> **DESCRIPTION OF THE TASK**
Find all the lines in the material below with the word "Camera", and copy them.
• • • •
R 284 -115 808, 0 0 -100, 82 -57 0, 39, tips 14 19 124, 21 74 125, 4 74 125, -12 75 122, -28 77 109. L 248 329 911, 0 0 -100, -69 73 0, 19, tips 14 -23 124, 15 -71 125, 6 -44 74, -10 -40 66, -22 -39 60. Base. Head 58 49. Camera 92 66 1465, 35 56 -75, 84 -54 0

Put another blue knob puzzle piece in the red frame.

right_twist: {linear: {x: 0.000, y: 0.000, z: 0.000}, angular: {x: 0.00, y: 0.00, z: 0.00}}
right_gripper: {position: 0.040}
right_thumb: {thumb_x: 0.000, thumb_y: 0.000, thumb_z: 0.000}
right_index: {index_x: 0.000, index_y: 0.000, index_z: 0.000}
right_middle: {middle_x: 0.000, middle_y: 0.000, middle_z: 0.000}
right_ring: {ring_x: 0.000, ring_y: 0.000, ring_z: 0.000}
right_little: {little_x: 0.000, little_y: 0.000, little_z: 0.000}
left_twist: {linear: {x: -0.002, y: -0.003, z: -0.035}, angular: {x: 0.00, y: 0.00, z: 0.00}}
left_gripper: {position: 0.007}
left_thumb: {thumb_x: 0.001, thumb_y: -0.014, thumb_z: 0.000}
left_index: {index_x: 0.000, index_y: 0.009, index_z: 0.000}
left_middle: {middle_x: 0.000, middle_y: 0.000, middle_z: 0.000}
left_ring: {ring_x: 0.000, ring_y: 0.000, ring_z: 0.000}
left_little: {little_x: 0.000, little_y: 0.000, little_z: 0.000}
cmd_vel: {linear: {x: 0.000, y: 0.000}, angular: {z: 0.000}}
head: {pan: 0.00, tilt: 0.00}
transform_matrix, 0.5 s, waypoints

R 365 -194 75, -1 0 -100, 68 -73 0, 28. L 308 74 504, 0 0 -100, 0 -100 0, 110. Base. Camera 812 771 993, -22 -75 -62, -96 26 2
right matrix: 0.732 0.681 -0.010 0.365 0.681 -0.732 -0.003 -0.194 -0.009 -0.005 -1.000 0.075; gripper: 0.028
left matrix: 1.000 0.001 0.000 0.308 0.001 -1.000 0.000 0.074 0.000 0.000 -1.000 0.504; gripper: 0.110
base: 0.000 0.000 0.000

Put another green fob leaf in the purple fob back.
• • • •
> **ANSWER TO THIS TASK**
R 284 -115 808, 0 0 -100, 82 -57 0, 39, tips 14 19 124, 21 74 125, 4 74 125, -12 75 122, -28 77 109. L 248 329 911, 0 0 -100, -69 73 0, 19, tips 14 -23 124, 15 -71 125, 6 -44 74, -10 -40 66, -22 -39 60. Base. Head 58 49. Camera 92 66 1465, 35 56 -75, 84 -54 0
R 365 -194 75, -1 0 -100, 68 -73 0, 28. L 308 74 504, 0 0 -100, 0 -100 0, 110. Base. Camera 812 771 993, -22 -75 -62, -96 26 2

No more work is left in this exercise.